KF
The medication that I was on made me a completely different person than I normally was. Generally I was shy, and had a hard time coming up with things to say to continue a conversation. On the medication, I was extremely outgoing, without any hesitation and walking up to complete strangers and striking up a conversation. Words just flowed out of my mouth, smoothly, un-pausing, like the flow of a river.
I was hanging out with a buddy one night trying to find some entertainment. He used my cell phone to try to call a female friend of his to see what she was up to with her friends, but no answer.
The next day she called my cell phone back. The river started flowing and even though my buddy was not with me, I talked her into meeting up with me and grabbing some dinner that night.

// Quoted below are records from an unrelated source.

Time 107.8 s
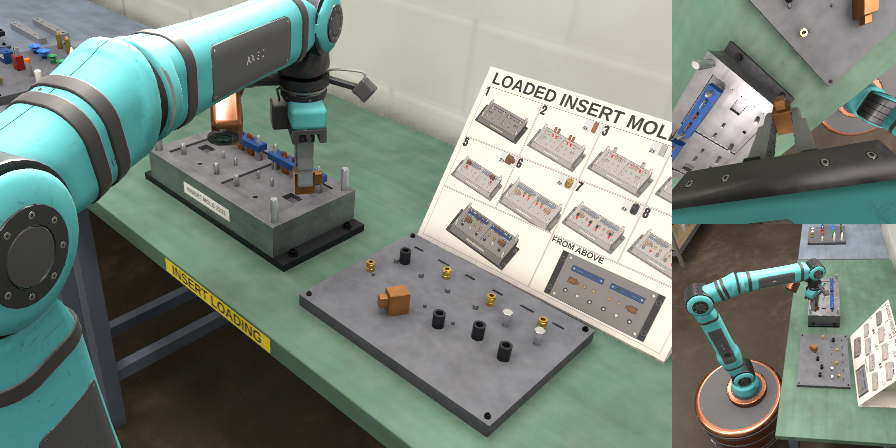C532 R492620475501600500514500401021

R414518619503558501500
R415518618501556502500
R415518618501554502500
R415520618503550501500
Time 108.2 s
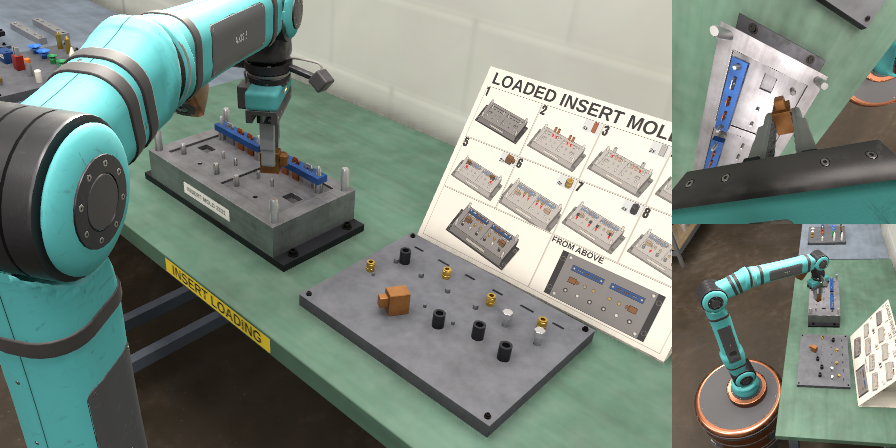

Only a few short months after what happened between Janae and I, there was no way I was in the right mindset to get into a relationship of any sort, but along with being outgoing my medication made me careless. She was younger, and I was messed up in the head.
Kathryn and I started dating pretty quickly. I was in the habit of telling the person that I was dating that I loved them. I threw it out there without really even thinking about it, and she knew. She called me out on it in fact, saying that I didn't really love her and that it was out of habit that I said it. She was right, but I continued on with it.
We didn't date very long. Only a couple months. I was working two jobs, and starting to get really busy. I got so busy in fact that I started missing my doctors appointments and could no longer get my medication refilled. When I ran out I reverted by to my old self. The person that I hated. It didn't take long for her to realize the change in me. She broke up with me citing specifically that "I wasn't the same person anymore."
Despite her age, she was very wise. I was no good for her, she thankfully caught on to it quickly and cut it off.